Ce roman a un petit air d’autobiographie, non?
«J’espère que non. Ce roman m’a demandé trente ans de recherches, de repérages quand même! C’est ce que j’ai appris en trente ans!»

Vous avez beaucoup de points en commun avec le narrateur ?
«L’âge. Et les deux mariages. »

D’autres personnages de votre livre sont inspirés de personnes de votre vie?
«Il y a un mixe d’un tas de filles que j’ai connues. Quant à l’ami, c’est un mélange de tous les amis que j’ai, un condensé, un ami idéal. Au départ, je voulais que l’homme et la femme ne soient pas très identifiés, qu’ils soient seulement ‘il’ et ‘elle’. Mais c’était trop compliqué, pour des raisons techniques, d’utiliser seulement des pronoms. Quand ils rencontraient des gens, on ne savait plus qui était qui! Alors j’ai donné un prénom à l’héroïne. On ne connaît pas non plus leur métier. Je voulais que ce soit un homme et une femme. Point!»

Le narrateur dit tantôt «je», tantôt «il».
«Oui. Parce qu’il y a des moments où il ne se reconnaît plus, alors je me suis dit que ce serait plus rythmé s’il se mettait à parler de lui à la troisième personne dans ces cas-là.»

On voit dans ce livre que les hommes peuvent eux aussi souffrir en amour!
«C’est marrant, tout le monde me dit cela comme si c’était une découverte! Bien sûr que les hommes aussi peuvent souffrir. Les hommes, les femmes, les enfants. C’est la parité dans ce domaine, je crois!»

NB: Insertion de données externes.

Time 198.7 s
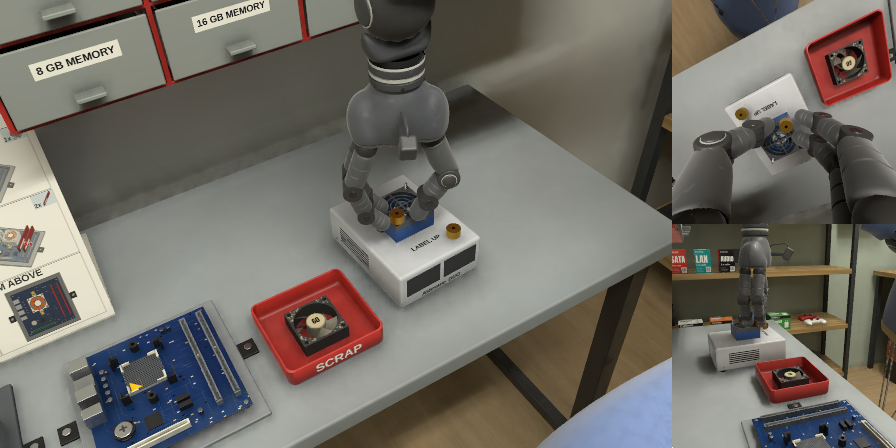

Votre personnage dit que l’amour est «totalitaire». «Quand j’aime, je suis comme Hitler. Pas de prisonniers. La route est jonchée de cadavres», dit le narrateur.
« Oui, parce qu’il faut être entier quand on aime. Sinon, on n’est pas amoureux. Il ne faut pas faire de compromis. Il faut y aller à fond. C’est pour cela que par moments, le ton est peut-être un peu brutal et violent! Ce n’est pas de l’excès, c’est de la tristesse, de la colère. »

Vos ex ont lu votre livre?
«Je ne sais pas. Si elles le lisent, elles se vantent. Mais ce qui est curieux avec les livres, c’est qu’il y a des gens qui s’y reconnaissent et ce ne sont jamais les bons! En plus, un personnage n’est jamais une seule personne. On prend un détail vestimentaire chez quelqu’un, une manie chez quelqu’un d’autre… Même si on voulait prendre un seul modèle, on n’y arrive pas parce que dès qu’on se met à écrire, on enjolive, on ment un petit peu sur les bords…»

Vous travaillez déjà sur votre prochain roman?
«Oui. Un roman que j’ai commencé il y a longtemps qui devrait être un gros roman celui-là! Mais je dis toujours cela quand je commence! L’histoire se déroule sur une vingtaine d’années en vacances sur la Costa Brava…»

Christelle 

En quelques lignes
Il y a lui, la cinquantaine, deux fois divorcé, de grands enfants. Et il y a elle, Charlotte, la femme qui partage sa vie. Et le trompe sans vergogne. Pourtant, lui décide de rester. Cocu, blessé, il en devient mauvais. Du «je», le narrateur passe au «il» pour disséquer leur histoire. Et nous montrer que les hommes aussi peuvent souffrir en amour. Divorcé deux fois lui aussi, l’auteur, plein d’humour, lave dans ce livre son linge sale. Et ce mufle de lecteur prend beaucoup de plaisir à regarder !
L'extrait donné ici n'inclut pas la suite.